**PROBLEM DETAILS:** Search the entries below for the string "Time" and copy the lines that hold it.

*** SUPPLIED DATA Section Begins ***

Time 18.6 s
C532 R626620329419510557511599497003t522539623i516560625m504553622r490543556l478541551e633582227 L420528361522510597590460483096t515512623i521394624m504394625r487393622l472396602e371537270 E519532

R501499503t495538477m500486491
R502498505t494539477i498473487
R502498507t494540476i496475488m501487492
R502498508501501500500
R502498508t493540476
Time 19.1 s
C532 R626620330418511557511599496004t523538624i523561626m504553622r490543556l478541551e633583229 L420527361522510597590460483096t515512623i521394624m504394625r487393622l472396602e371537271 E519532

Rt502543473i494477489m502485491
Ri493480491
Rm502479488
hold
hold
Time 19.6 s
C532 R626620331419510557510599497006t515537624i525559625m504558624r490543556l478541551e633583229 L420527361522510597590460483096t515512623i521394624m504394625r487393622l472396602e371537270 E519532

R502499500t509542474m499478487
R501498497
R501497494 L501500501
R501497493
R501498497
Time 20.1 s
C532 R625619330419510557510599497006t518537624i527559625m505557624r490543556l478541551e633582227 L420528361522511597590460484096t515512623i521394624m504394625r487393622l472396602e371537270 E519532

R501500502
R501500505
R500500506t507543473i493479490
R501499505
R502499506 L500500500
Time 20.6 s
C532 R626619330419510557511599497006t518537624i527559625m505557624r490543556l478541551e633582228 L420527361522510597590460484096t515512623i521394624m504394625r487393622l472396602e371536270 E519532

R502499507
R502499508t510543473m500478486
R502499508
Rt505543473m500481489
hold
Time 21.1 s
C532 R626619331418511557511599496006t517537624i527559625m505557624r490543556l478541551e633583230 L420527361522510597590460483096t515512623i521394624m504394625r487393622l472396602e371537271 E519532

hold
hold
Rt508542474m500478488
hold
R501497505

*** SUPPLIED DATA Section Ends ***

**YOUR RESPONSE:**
Time 18.6 s
Time 19.1 s
Time 19.6 s
Time 20.1 s
Time 20.6 s
Time 21.1 s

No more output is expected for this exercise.